The minute the boat arrived at the Three Sisters Springs, I was a little horrified by all the boat traffic that was surrounding the manatees; but despite my anger about the heavy boat traffic in that single area, I had to remind myself that I did not come there to get angry over the large number of boats and people in a manatee habitat and enjoy the manatees and nothing more. After plunging into the spring, I approached a juvenile that was feeding near a mangrove. I just stood there and just watched him eat at the bottom of the spring for like a few minutes before I found myself getting shoved around by other swimmers which spooked the manatee off.  Meanwhile, I was shoved so far away into the spring, that I ended up finding myself among a mother and a calf pair. Although the pair were not swimming, they resting at the bottom of the shallow spring while the swimmers circled them in their surroundings. Up until that point, I had never seen a manatee nurse from it’s mother before so, seeing a newborn calf nurse his mom out in the wild for the first time was such a sight to see. After watching the baby manatee nurse, I continued my exploration of the shallow spring by swimming around  before coming across an entire colony of manatees resting at a deeper side of the spring.  So, I decided  to just spend the rest of the morning just observing the resting manatees in the deep end. As I observed the resting animals, one animal began to role on his back while another animal left the deep end to join up with other nearby colonies.
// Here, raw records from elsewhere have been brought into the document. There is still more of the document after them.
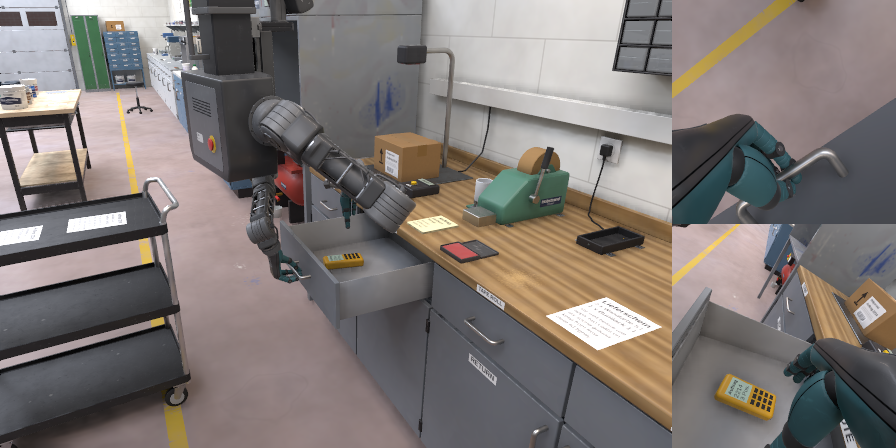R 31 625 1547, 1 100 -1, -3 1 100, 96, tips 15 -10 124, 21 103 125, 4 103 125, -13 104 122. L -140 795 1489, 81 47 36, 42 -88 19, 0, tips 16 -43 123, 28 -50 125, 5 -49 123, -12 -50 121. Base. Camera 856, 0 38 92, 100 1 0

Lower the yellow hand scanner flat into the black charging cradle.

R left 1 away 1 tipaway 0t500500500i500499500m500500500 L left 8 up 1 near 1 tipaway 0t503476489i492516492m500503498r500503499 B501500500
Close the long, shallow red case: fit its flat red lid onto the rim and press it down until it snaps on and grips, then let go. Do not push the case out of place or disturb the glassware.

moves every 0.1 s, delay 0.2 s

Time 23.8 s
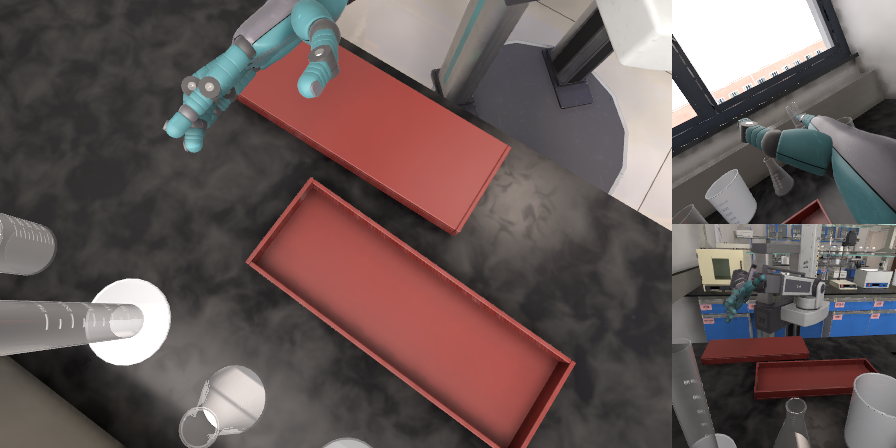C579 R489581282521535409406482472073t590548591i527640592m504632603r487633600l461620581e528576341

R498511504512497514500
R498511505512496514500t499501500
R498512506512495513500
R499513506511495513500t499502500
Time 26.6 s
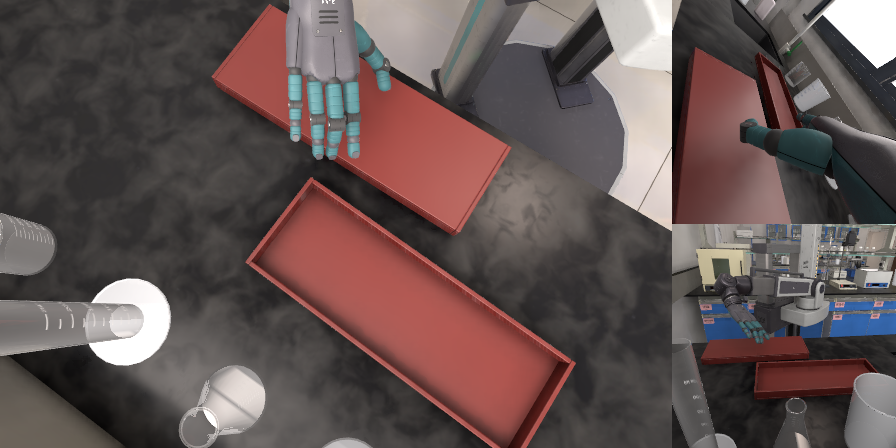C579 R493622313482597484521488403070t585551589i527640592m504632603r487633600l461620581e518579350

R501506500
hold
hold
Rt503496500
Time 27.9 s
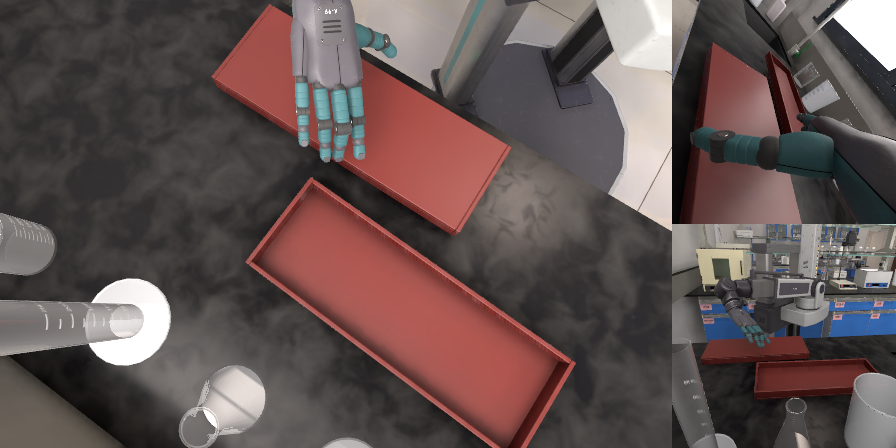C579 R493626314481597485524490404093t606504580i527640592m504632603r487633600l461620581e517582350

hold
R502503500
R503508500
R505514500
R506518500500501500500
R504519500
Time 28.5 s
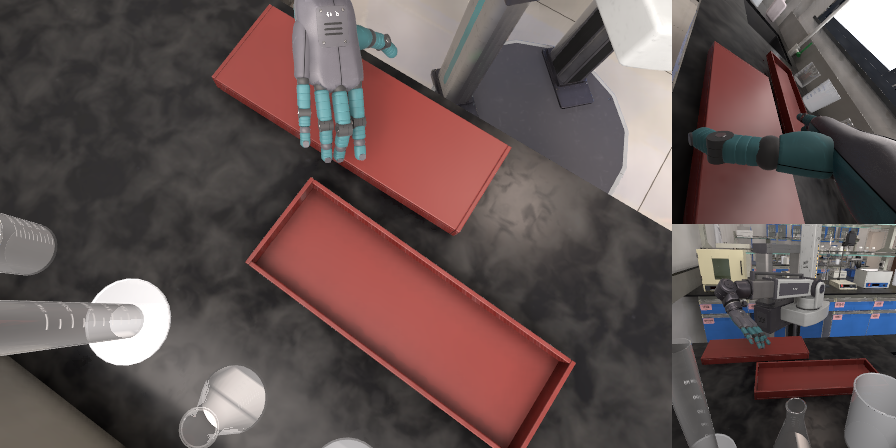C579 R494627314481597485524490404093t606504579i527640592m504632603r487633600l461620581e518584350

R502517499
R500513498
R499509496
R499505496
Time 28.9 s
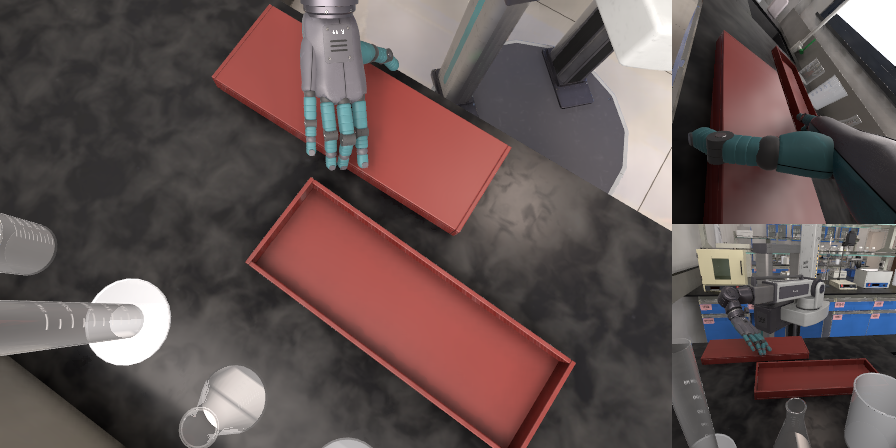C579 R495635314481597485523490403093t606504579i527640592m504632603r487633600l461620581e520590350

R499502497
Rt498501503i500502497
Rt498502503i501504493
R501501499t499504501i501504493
An adult manatee rolling on the sand at the bottom of the Three Sisters Springs in Citrus County, FL.

When the time did come to leave the spring and return to the boat in order to return to the dive shop, my group and I witnessed a group of manatees getting startled in an off-limits area by thrashing their bodies around the entire netted area like crazy. I wondered what the animals where thinking when they were thrashing around like that. Was it because they got spooked by the large number of people swimming around their habitat? Was it a sign of play? Or Where they just fighting? I don’t know what the thrashing manatees where thinking when they just started splashing like that and I guess we may never know because we can’t directly read their minds; however, I can safely assume it was likely a sign of aggression between two or more animals fighting over the right to mate with breeding females because after all, this was the time of year when the manatees breed. Overall, it was just a great experience swimming with wild manatees and I hope I get that chance again one day.
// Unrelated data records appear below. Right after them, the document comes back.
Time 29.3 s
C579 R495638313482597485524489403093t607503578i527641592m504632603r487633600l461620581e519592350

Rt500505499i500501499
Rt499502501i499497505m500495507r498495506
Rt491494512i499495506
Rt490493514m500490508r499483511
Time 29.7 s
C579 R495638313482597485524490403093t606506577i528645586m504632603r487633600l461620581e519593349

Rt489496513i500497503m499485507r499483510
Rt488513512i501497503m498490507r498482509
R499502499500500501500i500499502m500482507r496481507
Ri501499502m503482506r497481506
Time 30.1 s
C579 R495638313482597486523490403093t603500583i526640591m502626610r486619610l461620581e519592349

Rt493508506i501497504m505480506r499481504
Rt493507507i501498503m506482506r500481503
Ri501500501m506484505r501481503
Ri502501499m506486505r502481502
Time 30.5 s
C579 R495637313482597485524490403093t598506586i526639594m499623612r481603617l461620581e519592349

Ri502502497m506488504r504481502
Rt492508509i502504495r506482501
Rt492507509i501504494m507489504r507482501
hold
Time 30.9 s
Rules regarding how to legally swim with wild manatees

  1. While you can float near the manatees, do not make too much noise like splashing or trending water because that can scare the manatees away. Remain quite as possible
  2. do not enter any manatee sanctuaries that are marked and roped off from the public.
  3. Let the manatee come to you. There is no need to chase them around like cattle in any shape or form and that’s considered harassment under the Marine Mammal Protection Act. However, if the manatee wants to be petted, feel free to rub the animal as long as you manage to give them space for them to swim on. Do not pet mothers with nursing calves.
  4. Never ever try to separate a mother from her calf because a manatee calf needs it’s mother to teach it all the necessary survival skills it would need in order to survive into adulthood.
  5. Never feed or give manatees water.
  6. Do not ride the manatees.
  7. If you choose to observe the manatees underwater, only use snorkeling gear from the surface.
  8. If you come across sleeping manatees, just let them be.
  9. Do not videotape manatees without written permission from the Fish and Wildlife Service. This should only be used for scientific and educational purposes.
  10. Use non-flash-able cameras when taking pictures of the manatees because flash can harm a wild manatee
  11. If you see a sick, orphaned, or injured manatee during your swim session, please have your instructor call wildlife officials immediately.

I hope these rules will help you  have a great manatee swim experience. Have a great evening everyone.